Workflow Compilation Issues

Frontmatter Field Not Taking Effect

If a frontmatter setting appears to be silently ignored, the field name may be misspelled. The compiler does not warn about unknown field names — they are silently discarded.

Common frontmatter field name mistakes:

Wrong	Correct
`agent:`	`engine:`
`mcp-servers:`	`tools:` (under which MCP servers are configured)
`tool-sets:`	`toolsets:` (under `tools.github:`)
`allowed_repos:`	`allowed-repos:` (under `tools.github:`)
`timeout:`	`timeout-minutes:`

Run gh aw compile --verbose to confirm which settings were parsed.

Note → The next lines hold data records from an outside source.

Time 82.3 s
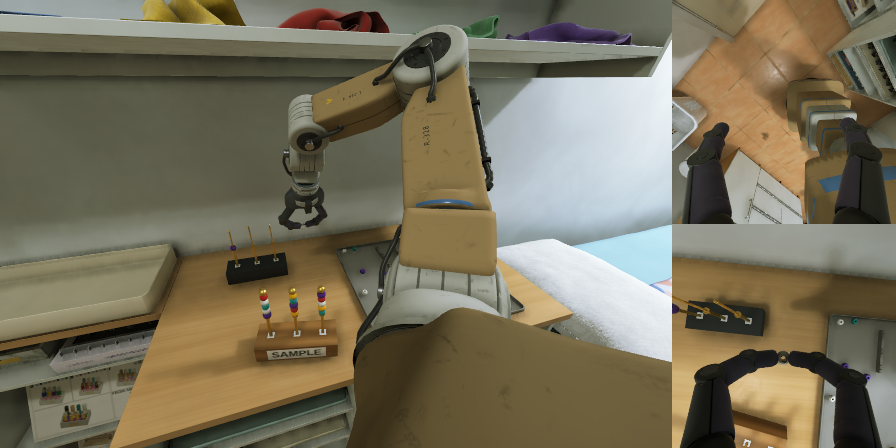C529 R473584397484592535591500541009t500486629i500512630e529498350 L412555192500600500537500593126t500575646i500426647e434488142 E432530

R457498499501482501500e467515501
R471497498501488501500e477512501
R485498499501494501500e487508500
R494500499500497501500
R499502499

If your setting is missing from the output, check the Frontmatter Reference for the correct field name.

Compilation Failures

Won’t compile: check YAML syntax (indentation, colons with spaces), required fields (on:), and types against the schema; use gh aw compile --verbose.
Lock file not generated: fix errors (gh aw compile 2>&1 | grep -i error) and check write permissions on .github/workflows/.
Orphaned lock files: clear stale .lock.yml files with gh aw compile --purge after deleting .md workflows.

Import and Include Issues

Import file not found: import paths are relative to the repository root (e.g., .github/workflows/shared/tools.md); verify with git status.
Multiple agent files error: import only one .github/agents/ file per workflow.
Circular dependencies: compilation hangs indicate circular imports — remove the circular reference.

Tool Configuration Issues

GitHub Tools Not Available

Configure using toolsets: (tools reference):

tools:
  github:
    toolsets: [repos, issues]

Toolset Missing Expected Tools

Check GitHub Toolsets, combine toolsets (toolsets: [default, actions]), or inspect with gh aw mcp inspect <workflow>.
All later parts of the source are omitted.